The Legato Installer sets SMACK labels for all app bundled files. The SMACK label for each app is unique to the app.

The Supervisor sets SMACK labels for framework daemons, processes for apps, sandbox directories and SMACK rules for IPC bindings.

Framework daemons are given the SMACK label "framework".

All processes are given the same SMACK label as their app. All app labels are unique.

SMACK rules are set so IPC bindings between apps work. Here's a code sample of rules to set if a client app needs to access a server app:

'clientAppLabel' rw 'serverAppLabel' // client has read-write access to server.
'serverAppLabel' rw 'clientAppLabel' // server has read-write access to client.

Sandboxed directories are given labels corresponding to the app's access rights to those directory. Generally, an app only has read and execute permission to its sandboxes /bin directory. Its properties look like this:

owner = root group = root DAC permissions = -----r-x SMACK label = 'AppLabelrx'

The Supervisor also sets up the SMACK rule so the app has the proper access to the directory:

'AppLabel' rx 'AppLabelrx'

App's directories are given different labels than the app itself so that if an IPC binding is present, the remote app has access to the local app but doesn't have direct access to the local app's files.

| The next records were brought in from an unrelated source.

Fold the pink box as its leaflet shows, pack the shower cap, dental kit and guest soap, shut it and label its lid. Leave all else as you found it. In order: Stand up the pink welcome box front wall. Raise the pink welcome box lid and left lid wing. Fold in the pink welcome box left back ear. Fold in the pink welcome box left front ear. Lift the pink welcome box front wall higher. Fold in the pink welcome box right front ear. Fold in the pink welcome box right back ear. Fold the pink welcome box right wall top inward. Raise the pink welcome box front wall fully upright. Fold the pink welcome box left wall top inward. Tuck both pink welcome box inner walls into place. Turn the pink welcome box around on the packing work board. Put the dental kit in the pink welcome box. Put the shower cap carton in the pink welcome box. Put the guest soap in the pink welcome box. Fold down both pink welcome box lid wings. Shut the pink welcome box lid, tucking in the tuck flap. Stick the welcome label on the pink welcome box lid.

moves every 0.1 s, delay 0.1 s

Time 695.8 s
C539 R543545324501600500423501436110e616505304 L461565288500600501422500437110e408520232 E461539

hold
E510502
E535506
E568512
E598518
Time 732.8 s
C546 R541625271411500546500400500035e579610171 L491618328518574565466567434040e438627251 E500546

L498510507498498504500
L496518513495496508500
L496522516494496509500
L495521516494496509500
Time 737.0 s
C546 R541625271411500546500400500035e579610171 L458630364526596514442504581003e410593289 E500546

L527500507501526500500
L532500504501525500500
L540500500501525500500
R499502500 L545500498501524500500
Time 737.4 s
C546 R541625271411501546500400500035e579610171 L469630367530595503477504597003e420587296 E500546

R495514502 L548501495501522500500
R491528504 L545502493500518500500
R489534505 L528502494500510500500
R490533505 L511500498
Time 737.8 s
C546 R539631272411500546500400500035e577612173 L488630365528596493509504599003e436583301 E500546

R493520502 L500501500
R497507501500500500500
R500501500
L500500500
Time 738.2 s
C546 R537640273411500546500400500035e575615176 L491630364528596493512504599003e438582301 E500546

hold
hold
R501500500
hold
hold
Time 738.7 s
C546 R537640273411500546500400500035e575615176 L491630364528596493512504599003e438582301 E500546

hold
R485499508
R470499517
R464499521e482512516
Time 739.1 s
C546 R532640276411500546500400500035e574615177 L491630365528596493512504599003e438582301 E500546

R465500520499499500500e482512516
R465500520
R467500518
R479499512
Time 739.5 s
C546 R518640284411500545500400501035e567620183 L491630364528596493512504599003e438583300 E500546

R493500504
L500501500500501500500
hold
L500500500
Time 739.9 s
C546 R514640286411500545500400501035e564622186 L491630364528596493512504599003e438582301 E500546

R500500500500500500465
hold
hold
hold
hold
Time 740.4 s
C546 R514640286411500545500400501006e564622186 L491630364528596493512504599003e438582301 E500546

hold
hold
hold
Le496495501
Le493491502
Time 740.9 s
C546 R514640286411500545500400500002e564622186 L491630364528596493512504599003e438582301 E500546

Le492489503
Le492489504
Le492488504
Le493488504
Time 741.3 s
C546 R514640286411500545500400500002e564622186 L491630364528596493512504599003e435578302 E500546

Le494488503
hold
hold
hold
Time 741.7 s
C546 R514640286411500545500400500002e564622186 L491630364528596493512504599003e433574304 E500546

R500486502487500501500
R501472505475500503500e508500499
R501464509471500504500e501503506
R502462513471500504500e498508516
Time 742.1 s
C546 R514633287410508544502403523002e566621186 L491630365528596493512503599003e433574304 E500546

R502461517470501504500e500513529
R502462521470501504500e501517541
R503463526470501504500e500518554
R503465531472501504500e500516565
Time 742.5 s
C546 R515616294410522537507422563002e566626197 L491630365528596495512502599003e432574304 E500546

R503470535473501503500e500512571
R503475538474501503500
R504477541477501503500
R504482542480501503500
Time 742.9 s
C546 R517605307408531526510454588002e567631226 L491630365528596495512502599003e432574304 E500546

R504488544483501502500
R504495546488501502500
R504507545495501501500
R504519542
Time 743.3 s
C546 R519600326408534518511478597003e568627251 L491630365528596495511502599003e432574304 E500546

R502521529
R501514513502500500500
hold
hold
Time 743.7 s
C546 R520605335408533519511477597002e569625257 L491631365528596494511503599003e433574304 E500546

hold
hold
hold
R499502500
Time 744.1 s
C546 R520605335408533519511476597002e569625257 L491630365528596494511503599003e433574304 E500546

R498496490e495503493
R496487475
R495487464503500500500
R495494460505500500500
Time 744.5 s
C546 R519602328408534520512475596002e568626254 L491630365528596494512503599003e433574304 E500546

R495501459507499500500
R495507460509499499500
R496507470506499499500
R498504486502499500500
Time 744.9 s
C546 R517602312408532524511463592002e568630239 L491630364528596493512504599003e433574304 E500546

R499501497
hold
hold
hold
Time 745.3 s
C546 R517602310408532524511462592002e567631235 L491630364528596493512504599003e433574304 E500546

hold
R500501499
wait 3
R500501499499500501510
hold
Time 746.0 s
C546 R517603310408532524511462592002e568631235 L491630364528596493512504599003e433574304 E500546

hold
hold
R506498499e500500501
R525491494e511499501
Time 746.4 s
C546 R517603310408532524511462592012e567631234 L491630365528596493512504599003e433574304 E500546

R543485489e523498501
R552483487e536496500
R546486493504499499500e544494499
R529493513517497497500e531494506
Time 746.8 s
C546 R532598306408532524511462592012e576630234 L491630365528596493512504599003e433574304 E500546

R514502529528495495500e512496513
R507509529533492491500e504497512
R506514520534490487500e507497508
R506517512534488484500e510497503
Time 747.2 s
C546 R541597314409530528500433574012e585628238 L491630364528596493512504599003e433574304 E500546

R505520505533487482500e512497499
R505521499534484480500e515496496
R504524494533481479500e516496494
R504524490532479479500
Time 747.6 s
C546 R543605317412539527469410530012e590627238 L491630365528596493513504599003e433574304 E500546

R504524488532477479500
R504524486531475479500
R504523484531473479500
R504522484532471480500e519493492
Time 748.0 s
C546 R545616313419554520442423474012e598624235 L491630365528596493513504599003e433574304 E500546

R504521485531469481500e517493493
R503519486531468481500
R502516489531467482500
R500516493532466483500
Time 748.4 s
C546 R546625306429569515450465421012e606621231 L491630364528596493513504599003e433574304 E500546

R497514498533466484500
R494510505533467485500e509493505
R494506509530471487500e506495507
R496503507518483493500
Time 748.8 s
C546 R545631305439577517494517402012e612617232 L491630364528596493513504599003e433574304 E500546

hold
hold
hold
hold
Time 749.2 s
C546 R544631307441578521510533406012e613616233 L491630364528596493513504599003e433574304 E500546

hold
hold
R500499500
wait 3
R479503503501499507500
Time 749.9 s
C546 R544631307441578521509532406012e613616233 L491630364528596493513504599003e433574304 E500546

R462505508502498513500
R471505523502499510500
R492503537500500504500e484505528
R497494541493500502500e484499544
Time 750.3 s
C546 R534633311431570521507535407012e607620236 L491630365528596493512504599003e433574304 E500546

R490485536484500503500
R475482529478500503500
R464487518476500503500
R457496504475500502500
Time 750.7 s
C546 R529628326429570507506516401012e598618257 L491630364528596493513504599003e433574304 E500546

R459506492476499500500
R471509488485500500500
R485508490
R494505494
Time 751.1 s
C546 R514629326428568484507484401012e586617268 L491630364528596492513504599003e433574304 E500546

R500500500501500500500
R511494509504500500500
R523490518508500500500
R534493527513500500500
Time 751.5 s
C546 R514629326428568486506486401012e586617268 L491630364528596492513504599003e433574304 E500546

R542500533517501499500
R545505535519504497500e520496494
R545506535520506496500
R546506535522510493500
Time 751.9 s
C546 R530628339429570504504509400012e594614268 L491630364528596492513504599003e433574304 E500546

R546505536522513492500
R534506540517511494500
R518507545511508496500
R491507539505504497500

All bundled files within an app's sandbox are given the app's SMACK label. This supports passing file descriptors from one app to another. However, the file descriptor can't be passed onto a third app.

Limitations

Extended attributes used to store the SMACK label are available on all file systems we currently use with one key feature is missing: when a new file is created, the file should inherit the SMACK label of the creator. Because this feature is missing, our current implementation of SMACK has the following limitations:

  • Mqueue file system will always set new files to "_" label. This means we can't control access between apps that use MQueues.
  • Tmpfs always sets new files to "*" label. This means we can't totally control access to files created in sandboxes because sandboxes use tmpfs. It's only an issue when file descriptors for the created files are passed over IPC to another app. The other app can then pass that fd onto a third app and so on.
  • QMI sockets are currently set to "*" because some apps need to write to them. Ideally, the QMI socket file would be given a label such as "qmi" and a rule would be created to only allow access to the app that requires it. However, there currently isn't a way to specify this in the xdef file.